[EM] Statistical analysis of Voter Models versus real life voting
Leon Smith
leon.p.smith at gmail.com
Sat Jan 29 05:42:47 PST 2011
Hi Kevin,
On Fri, Jan 28, 2011 at 11:01 AM, Kevin Venzke <stepjak at yahoo.fr> wrote:
> The 2D Yee diagrams cast voters around a point without any bias in favor
> of one dimension or the other, as far as I know. I don't think that is
> likely to be realistic. I think a 1D Yee diagram would be more realistic.
> Or else have 2D, but the second dimension is much narrower.
Well, I don't see why you couldn't create a Yee diagram that doesn't
use a rotationally-symmetric gaussian distribution; or even some kind
of double- or triple- humped distributions. Of course interpreting a
diagram would probably be a bit harder.
> I don't know how to prove that some approach is realistic though. In
> real life we tend to see a single dimension for single-winner seats, but
> that could be a product of nomination disincentive produced by the
> particular method (or political framework) being used.

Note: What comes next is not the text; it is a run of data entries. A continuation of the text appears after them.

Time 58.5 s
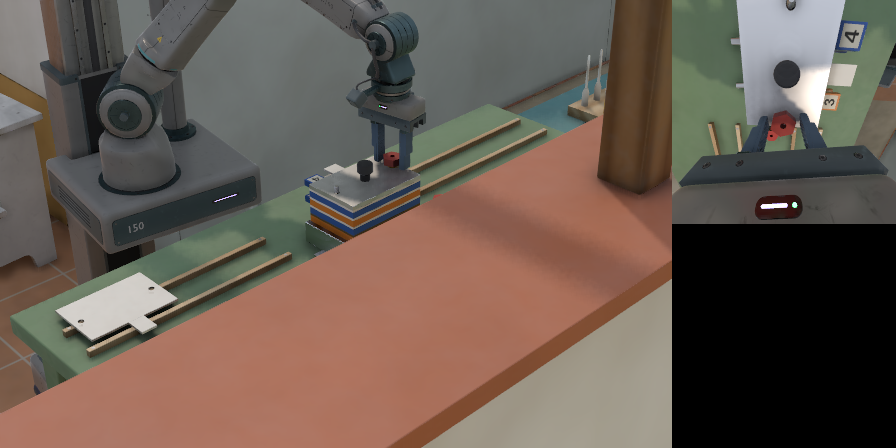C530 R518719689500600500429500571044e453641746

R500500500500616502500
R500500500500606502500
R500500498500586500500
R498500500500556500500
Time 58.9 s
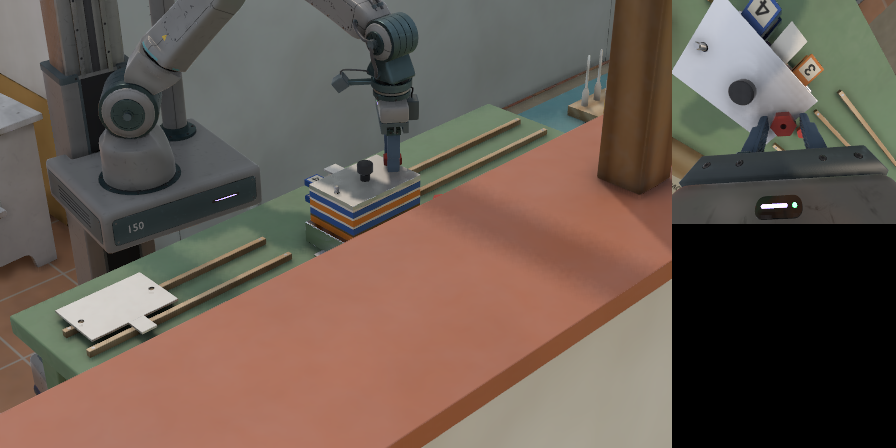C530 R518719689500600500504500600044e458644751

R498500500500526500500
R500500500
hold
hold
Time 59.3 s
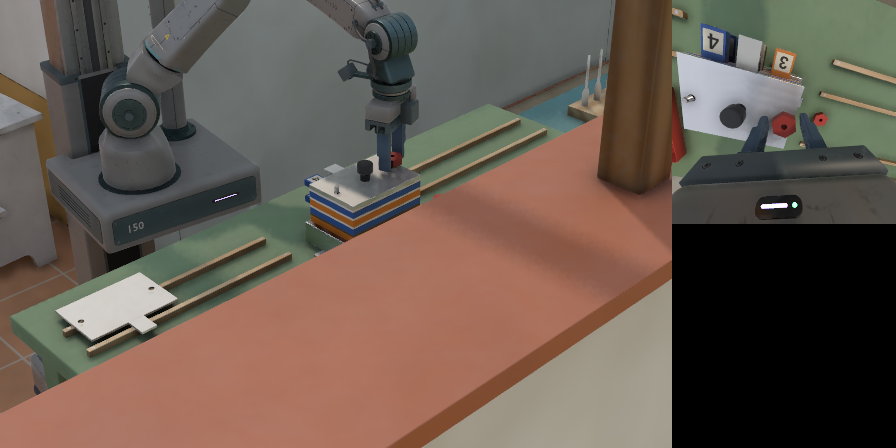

Well, that is true. New Hampshire's legislature is considering a
bill that would introduce approval voting state-wide; I do hope it
passes, and if it does I can't help but think most voters will
continue voting for a single candidate because they won't be aware of
the changes, or they'll see it as somehow "cheating" or otherwise
view it with suspicion. (Or even irrationally believing that voting
for their most preferred candidate in addition to a Republican or
Democrat would somehow be a waste of a vote, helping their least
preferred choice win, etc.)
I suspect that it will take a generation or two before voting patterns
really change in New Hampshire. But maybe I'm a little overly
cynical and pessimistic; some time ago I do remember seeing two
otherwise identical polls in the UK conducted with "vote for one"
versus "vote for many" rules, and support for a few of the smaller
parties grew quite dramatically.
> It seems to me a "government vs. opposition" mindset causes voters to
> think in terms of a single dimension.
>
> I also don't think Yee diagrams based on sincere voting are all that
> compelling.
I remain rather unconvinced that Yee diagrams are a good argument for
Approval or Condorcet, but I sure do think they are a compelling
argument against Instant Runoff Voting.